Il glutine è un qualcosa di molto piccolo, che si può trasferire anche per contatto. Una fetta di prosciutto (già prescelto come senza glutine) tocca una briciola di pane e… non è più senza glutine.

Prendiamo ora un generico ragazzino adolescente, celiaco, che esce a fare una passeggiata con gli amici. Tutti normali.
Ci troviamo in estate, fa caldo, e i ragazzi normali decidono di prendere un gelato in gelateria. Il ragazzino celiaco non può farlo, non può recarsi in una qualunque gelateria di una qualunque città e comprarsi anche solo una coppetta di gelato, perchè, ammesso che tra gli ingredienti del gelato stesso non ci sia del glutine, il solo fatto che il gelataio serva nel suo negozio anche dei coni biscotto contaminerebbe comunque il fresco e gustoso alimento attraverso…la paletta. Il nostro ragazzino celiaco deve quindi accontentarsi di guardare i suoi amici mangiare il gelato. O di recuperarsene uno confezionato (sempre ammesso e non concesso che riesca a trovarne uno, o che sappia come sceglierlo…).

Avete una vaga idea di cosa potrebbe passare per la testa del nostro ragazzo dell’esempio in un’uscita come questa? Il desiderio – sacrosanto! – di mangiarsi un gelato in una giornata afosa, quello -meno sacrosanto, ma sempre comune -di omologarsi al gruppo… Potete immaginare quanta forza di volontà sia necessaria a rinunciare a tentazioni di questo tipo ogni ora di ogni giorno della vostra vita?
Se sì, allora adesso capite perchè scrivo che per vivere bene la celiachia bisogna volersi bene. E essere sicuri di se stessi. L’autoironia è effettivamente qualcosa di accessorio, che serve per alleggerire la situazione… Fortunato chi ce l’ha.

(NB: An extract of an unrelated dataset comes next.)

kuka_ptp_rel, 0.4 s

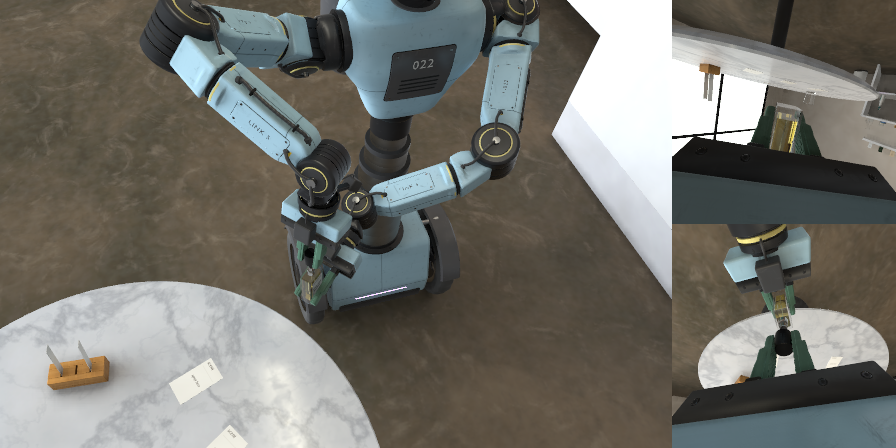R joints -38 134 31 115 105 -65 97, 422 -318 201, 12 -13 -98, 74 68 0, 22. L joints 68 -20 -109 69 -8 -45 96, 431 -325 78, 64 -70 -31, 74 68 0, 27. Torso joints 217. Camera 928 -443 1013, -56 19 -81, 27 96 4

Come dicevo, io ho sempre vissuto bene la mia condizione, e non me ne lamento più di tanto. Sono tra l’altro anche puntigliosa di natura, come abbiamo appurato nel mio post precedente ^^, quindi non ho grandi problemi a spiegare le mie necessità a chicchessia. E lo faccio spesso. Ad amici, conoscenti, camerieri, baristi, farmacisti e infermiere (e questo è gravissimo!!!).
Perciò fare un po’ di sensibilizzazione su una condizione che si pensi interessi circa 400 000 italiani (è una stima, molti sono malati di celiachia, ma non lo sanno) non sarebbe una brutta cosa, no?